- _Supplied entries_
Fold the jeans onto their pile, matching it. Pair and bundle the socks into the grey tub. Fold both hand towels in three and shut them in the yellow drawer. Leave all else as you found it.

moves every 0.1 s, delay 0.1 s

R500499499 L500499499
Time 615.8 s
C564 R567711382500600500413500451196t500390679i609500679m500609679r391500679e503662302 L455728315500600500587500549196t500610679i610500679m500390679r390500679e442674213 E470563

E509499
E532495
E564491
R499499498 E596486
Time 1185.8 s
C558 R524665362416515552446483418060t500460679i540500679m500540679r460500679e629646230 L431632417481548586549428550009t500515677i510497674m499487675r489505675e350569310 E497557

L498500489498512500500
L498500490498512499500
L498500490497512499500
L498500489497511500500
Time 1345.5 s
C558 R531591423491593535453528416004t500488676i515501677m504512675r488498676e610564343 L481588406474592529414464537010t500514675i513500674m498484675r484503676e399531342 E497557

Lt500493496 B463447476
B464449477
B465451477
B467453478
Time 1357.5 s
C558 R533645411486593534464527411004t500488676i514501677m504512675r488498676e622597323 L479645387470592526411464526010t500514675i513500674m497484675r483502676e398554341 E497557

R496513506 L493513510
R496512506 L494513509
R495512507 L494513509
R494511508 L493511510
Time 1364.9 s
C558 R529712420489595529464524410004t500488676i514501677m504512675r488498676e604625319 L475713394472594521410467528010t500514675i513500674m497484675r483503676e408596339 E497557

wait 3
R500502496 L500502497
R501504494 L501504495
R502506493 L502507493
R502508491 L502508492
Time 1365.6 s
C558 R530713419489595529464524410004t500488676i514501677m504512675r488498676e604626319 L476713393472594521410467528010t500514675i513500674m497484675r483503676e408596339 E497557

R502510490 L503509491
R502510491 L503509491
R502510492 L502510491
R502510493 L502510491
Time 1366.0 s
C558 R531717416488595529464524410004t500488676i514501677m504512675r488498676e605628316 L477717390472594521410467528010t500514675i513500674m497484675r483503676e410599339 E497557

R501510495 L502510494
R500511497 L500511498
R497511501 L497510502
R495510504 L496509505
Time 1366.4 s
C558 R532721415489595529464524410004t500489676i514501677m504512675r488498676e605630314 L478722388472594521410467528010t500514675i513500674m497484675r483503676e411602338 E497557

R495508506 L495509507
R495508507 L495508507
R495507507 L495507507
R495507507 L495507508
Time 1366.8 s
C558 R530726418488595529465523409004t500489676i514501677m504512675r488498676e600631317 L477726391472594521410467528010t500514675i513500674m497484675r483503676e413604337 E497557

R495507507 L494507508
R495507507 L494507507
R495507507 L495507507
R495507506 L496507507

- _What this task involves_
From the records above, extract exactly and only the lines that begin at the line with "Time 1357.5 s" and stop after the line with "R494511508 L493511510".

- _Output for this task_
Time 1357.5 s
C558 R533645411486593534464527411004t500488676i514501677m504512675r488498676e622597323 L479645387470592526411464526010t500514675i513500674m497484675r483502676e398554341 E497557

R496513506 L493513510
R496512506 L494513509
R495512507 L494513509
R494511508 L493511510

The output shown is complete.